Gareth Epps, co-chairman of the Social Liberal Forum, said on Sunday: “This is a serious blow to the party’s leadership which has so few female role models, at a time when it has taken a confrontational stance towards activists, and on the eve of what will be a challenging conference. It is a sign of the depth to which the party feels it is not being listened to; it is a warning that this has to rapidly change; and that a hectoring approach will result either in a smaller party, open warfare – or both.”

Nick Clegg will admit on Monday he is a “disappointed” by Ms Teather’s decision. Sir Menzies Campbell, the Lib Dems’ former leader, said: “Coalition is not for the faint hearted."

A Lib Dem spokesman said: “We have a proud record in Government, including investing billions more in schools to help the poorest children.

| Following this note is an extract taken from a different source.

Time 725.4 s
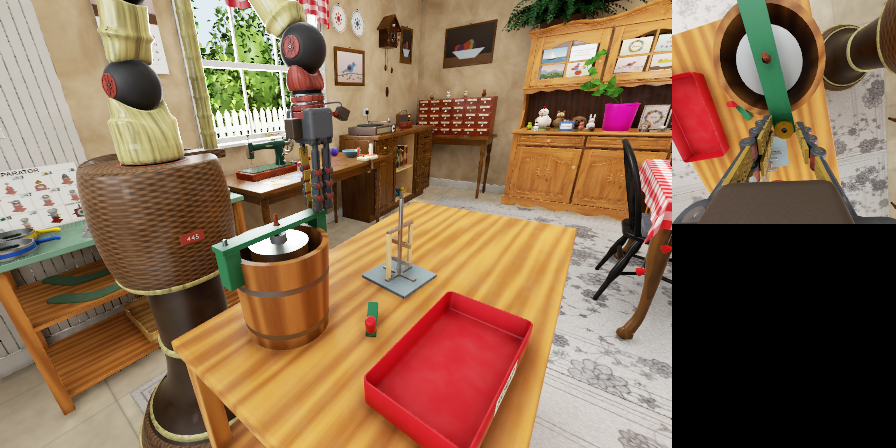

Sarah was a part of this when she served as a minister in the Coalition, as well as playing a key role in ending Labour's disgraceful policy of locking up children for immigration purposes."

Ms Teather told The Observer: “When I joined the party I had this really strong instinct that it was the party of social justice and liberalism. It was the only party that operated in that space.” While stressing her respect for Mr Clegg, she also accused him of tailoring policies on immigration and welfare in “pursuit of the latest [opinion] poll rather than what is right and wrong.”

As a minister, she admitted she was campaigning against the Coalition’s welfare policies while being bound by them. “It was making me exhausted. I was spending many hours worrying about how to balance fighting for what I believed in and being true to the stuff that took me into politics, while not being disloyal to my colleagues,” she said.